Typically, Advanced Driver Assistance Systems (ADAS) utilize a dynamic 360-degree life image of its surroundings. This image is computed from data of different sensors – cameras, radar, lidar and, to a lesser extend, ultrasonic sensors. The reason why it is necessary to use different sensors is that each sensor type has its specific limitations. Cameras offer poor images under low-light and unfavorable weather conditions.

Radar sensors are affected much less by weather conditions; however, they achieve a relatively poor image quality with low resolution. Lidar sensors offer much better defined images, but they also perform less than stellar when they encounter rain, snow or hail.
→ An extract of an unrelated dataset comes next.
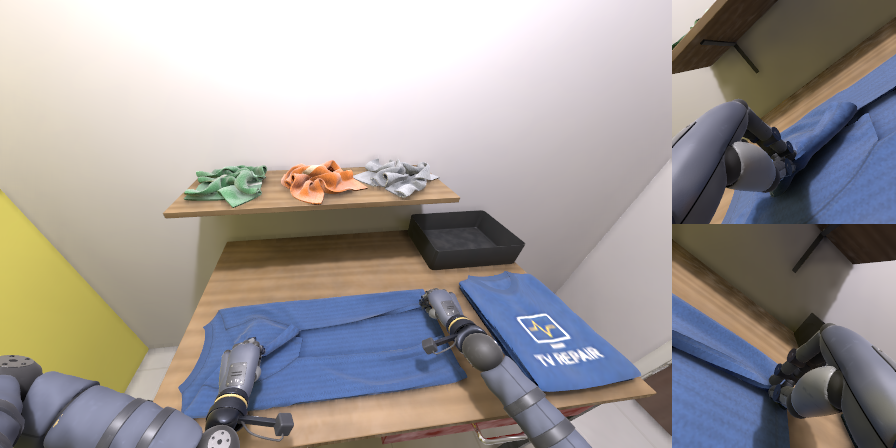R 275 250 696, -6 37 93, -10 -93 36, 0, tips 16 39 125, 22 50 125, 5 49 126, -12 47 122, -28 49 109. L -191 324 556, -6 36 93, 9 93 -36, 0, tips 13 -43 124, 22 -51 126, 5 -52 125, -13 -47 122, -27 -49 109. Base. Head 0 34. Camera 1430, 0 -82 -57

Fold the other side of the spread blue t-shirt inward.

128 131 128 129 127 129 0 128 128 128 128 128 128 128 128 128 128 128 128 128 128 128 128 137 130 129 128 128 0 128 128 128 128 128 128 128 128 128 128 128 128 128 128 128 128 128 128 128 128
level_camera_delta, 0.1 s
Blending all these signals together achieves reliable, high-definition images, redundant enough to be used in safety-critical applications such as automated driving.

This situation is favorable for startup companies to contribute their specific expertise. And since the established players wish to remain competitive, they have started to acquire the desired expertise through takeovers, notes IHS. Examples are General Motors having acquired self-driving technology company Cruise Automation, Delphi having taken over Carnegie-Mellon spin-off Ottomatika, and Dura Automotive Systems is collaborating with Green Hills Software to develop sensor fusion modules for automated driving.

Also the semiconductor industry is striving to provide the high-performance computing solutions necessary for the demanding task of sensor fusion. Examples are NXPs BlueBox or Mobileye’s EyeQx platforms. In particular its latest iteration EyeQ5. To some extend, chip vendors can revert to their expertise generated in similar designs for consumer markets.

Deep learning techniques and machine vision are regarded as a good way to solve the problems of decision-finding for automated driving. However, these technologies are new to the automotive industry. Expertise in these fields can be found in research institutions and universities which stimulates the launch of start-ups and spin-offs. These companies – if not acquired by established players – are creating a new dimension in the supply chain, as IHS expert Akilesh Kona puts it.

20% CAGR for the next ten decade:
The marekt for sensor fusion modules is taking off

The bottom line: The demand for sensor fusion algorithms and platforms creates a new and growing market within the automotive value chain. In 2015, just four percent of the new vehicle platforms included sensor-fusion engine-control units (ECUs) for surround-view park assistance and safety-critical functions; however, by 2025 21 percent will include them, the market researcher predicts.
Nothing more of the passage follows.